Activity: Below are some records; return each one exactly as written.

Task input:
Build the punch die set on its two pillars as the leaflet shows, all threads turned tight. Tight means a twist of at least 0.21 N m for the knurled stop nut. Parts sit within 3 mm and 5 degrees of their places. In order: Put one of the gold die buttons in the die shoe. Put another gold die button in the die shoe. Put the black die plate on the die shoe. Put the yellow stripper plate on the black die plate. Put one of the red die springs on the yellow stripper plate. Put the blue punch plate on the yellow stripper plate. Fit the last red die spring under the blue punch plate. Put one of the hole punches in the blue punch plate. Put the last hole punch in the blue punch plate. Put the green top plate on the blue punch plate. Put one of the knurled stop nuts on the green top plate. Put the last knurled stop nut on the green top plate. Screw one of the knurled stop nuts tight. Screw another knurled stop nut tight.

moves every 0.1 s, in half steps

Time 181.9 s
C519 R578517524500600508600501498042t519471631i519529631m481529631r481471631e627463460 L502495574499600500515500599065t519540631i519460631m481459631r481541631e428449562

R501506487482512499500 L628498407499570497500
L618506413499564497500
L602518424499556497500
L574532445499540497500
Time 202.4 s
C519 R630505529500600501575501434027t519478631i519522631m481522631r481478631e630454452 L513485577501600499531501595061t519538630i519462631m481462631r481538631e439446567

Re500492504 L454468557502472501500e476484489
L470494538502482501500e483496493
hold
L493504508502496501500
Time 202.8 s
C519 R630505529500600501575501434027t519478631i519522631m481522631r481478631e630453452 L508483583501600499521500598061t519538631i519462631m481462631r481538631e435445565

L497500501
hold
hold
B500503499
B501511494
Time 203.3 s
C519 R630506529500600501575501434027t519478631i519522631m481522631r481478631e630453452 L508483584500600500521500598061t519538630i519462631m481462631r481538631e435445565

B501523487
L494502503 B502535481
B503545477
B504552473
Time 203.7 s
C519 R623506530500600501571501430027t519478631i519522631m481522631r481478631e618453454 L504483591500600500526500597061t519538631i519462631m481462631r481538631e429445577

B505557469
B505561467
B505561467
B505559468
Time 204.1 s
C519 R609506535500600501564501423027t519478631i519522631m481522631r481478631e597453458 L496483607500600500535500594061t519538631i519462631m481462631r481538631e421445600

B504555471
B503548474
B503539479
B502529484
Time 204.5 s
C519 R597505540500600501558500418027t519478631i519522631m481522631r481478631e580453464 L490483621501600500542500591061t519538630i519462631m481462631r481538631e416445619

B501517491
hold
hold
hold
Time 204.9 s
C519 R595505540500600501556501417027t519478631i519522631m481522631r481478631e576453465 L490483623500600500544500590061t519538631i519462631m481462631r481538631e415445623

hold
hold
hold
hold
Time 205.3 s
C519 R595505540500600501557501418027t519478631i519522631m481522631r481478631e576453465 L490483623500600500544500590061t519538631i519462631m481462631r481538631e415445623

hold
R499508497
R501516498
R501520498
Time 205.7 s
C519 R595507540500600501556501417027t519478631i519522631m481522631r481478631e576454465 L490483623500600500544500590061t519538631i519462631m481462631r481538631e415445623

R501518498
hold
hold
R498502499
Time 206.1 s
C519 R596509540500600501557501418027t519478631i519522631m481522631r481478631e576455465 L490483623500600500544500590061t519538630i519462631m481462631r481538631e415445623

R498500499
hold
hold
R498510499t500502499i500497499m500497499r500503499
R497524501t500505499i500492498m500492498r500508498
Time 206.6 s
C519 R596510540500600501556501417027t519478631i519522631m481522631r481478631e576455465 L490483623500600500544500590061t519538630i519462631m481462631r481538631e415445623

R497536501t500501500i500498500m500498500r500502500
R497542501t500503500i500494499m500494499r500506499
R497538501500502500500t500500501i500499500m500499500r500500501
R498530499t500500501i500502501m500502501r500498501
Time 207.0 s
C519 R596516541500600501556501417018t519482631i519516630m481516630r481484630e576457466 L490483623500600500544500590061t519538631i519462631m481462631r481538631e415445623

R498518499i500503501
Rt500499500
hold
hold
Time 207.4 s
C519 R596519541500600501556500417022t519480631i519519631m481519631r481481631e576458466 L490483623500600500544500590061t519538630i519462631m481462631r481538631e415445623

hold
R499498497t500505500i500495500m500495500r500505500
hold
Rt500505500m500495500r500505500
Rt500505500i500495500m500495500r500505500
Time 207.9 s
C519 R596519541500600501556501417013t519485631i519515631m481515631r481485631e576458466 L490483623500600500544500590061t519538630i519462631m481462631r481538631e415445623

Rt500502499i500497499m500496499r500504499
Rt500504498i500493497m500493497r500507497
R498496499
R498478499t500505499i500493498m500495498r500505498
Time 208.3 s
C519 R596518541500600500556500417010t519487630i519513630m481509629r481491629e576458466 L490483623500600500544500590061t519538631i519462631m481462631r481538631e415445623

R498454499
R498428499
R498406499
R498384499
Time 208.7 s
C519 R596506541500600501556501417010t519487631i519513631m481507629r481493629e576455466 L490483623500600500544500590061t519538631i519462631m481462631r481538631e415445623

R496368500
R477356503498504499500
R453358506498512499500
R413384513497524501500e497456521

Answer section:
Build the punch die set on its two pillars as the leaflet shows, all threads turned tight. Tight means a twist of at least 0.21 N m for the knurled stop nut. Parts sit within 3 mm and 5 degrees of their places. In order: Put one of the gold die buttons in the die shoe. Put another gold die button in the die shoe. Put the black die plate on the die shoe. Put the yellow stripper plate on the black die plate. Put one of the red die springs on the yellow stripper plate. Put the blue punch plate on the yellow stripper plate. Fit the last red die spring under the blue punch plate. Put one of the hole punches in the blue punch plate. Put the last hole punch in the blue punch plate. Put the green top plate on the blue punch plate. Put one of the knurled stop nuts on the green top plate. Put the last knurled stop nut on the green top plate. Screw one of the knurled stop nuts tight. Screw another knurled stop nut tight.

moves every 0.1 s, in half steps

Time 181.9 s
C519 R578517524500600508600501498042t519471631i519529631m481529631r481471631e627463460 L502495574499600500515500599065t519540631i519460631m481459631r481541631e428449562

R501506487482512499500 L628498407499570497500
L618506413499564497500
L602518424499556497500
L574532445499540497500
Time 202.4 s
C519 R630505529500600501575501434027t519478631i519522631m481522631r481478631e630454452 L513485577501600499531501595061t519538630i519462631m481462631r481538631e439446567

Re500492504 L454468557502472501500e476484489
L470494538502482501500e483496493
hold
L493504508502496501500
Time 202.8 s
C519 R630505529500600501575501434027t519478631i519522631m481522631r481478631e630453452 L508483583501600499521500598061t519538631i519462631m481462631r481538631e435445565

L497500501
hold
hold
B500503499
B501511494
Time 203.3 s
C519 R630506529500600501575501434027t519478631i519522631m481522631r481478631e630453452 L508483584500600500521500598061t519538630i519462631m481462631r481538631e435445565

B501523487
L494502503 B502535481
B503545477
B504552473
Time 203.7 s
C519 R623506530500600501571501430027t519478631i519522631m481522631r481478631e618453454 L504483591500600500526500597061t519538631i519462631m481462631r481538631e429445577

B505557469
B505561467
B505561467
B505559468
Time 204.1 s
C519 R609506535500600501564501423027t519478631i519522631m481522631r481478631e597453458 L496483607500600500535500594061t519538631i519462631m481462631r481538631e421445600

B504555471
B503548474
B503539479
B502529484
Time 204.5 s
C519 R597505540500600501558500418027t519478631i519522631m481522631r481478631e580453464 L490483621501600500542500591061t519538630i519462631m481462631r481538631e416445619

B501517491
hold
hold
hold
Time 204.9 s
C519 R595505540500600501556501417027t519478631i519522631m481522631r481478631e576453465 L490483623500600500544500590061t519538631i519462631m481462631r481538631e415445623

hold
hold
hold
hold
Time 205.3 s
C519 R595505540500600501557501418027t519478631i519522631m481522631r481478631e576453465 L490483623500600500544500590061t519538631i519462631m481462631r481538631e415445623

hold
R499508497
R501516498
R501520498
Time 205.7 s
C519 R595507540500600501556501417027t519478631i519522631m481522631r481478631e576454465 L490483623500600500544500590061t519538631i519462631m481462631r481538631e415445623

R501518498
hold
hold
R498502499
Time 206.1 s
C519 R596509540500600501557501418027t519478631i519522631m481522631r481478631e576455465 L490483623500600500544500590061t519538630i519462631m481462631r481538631e415445623

R498500499
hold
hold
R498510499t500502499i500497499m500497499r500503499
R497524501t500505499i500492498m500492498r500508498
Time 206.6 s
C519 R596510540500600501556501417027t519478631i519522631m481522631r481478631e576455465 L490483623500600500544500590061t519538630i519462631m481462631r481538631e415445623

R497536501t500501500i500498500m500498500r500502500
R497542501t500503500i500494499m500494499r500506499
R497538501500502500500t500500501i500499500m500499500r500500501
R498530499t500500501i500502501m500502501r500498501
Time 207.0 s
C519 R596516541500600501556501417018t519482631i519516630m481516630r481484630e576457466 L490483623500600500544500590061t519538631i519462631m481462631r481538631e415445623

R498518499i500503501
Rt500499500
hold
hold
Time 207.4 s
C519 R596519541500600501556500417022t519480631i519519631m481519631r481481631e576458466 L490483623500600500544500590061t519538630i519462631m481462631r481538631e415445623

hold
R499498497t500505500i500495500m500495500r500505500
hold
Rt500505500m500495500r500505500
Rt500505500i500495500m500495500r500505500
Time 207.9 s
C519 R596519541500600501556501417013t519485631i519515631m481515631r481485631e576458466 L490483623500600500544500590061t519538630i519462631m481462631r481538631e415445623

Rt500502499i500497499m500496499r500504499
Rt500504498i500493497m500493497r500507497
R498496499
R498478499t500505499i500493498m500495498r500505498
Time 208.3 s
C519 R596518541500600500556500417010t519487630i519513630m481509629r481491629e576458466 L490483623500600500544500590061t519538631i519462631m481462631r481538631e415445623

R498454499
R498428499
R498406499
R498384499
Time 208.7 s
C519 R596506541500600501556501417010t519487631i519513631m481507629r481493629e576455466 L490483623500600500544500590061t519538631i519462631m481462631r481538631e415445623

R496368500
R477356503498504499500
R453358506498512499500
R413384513497524501500e497456521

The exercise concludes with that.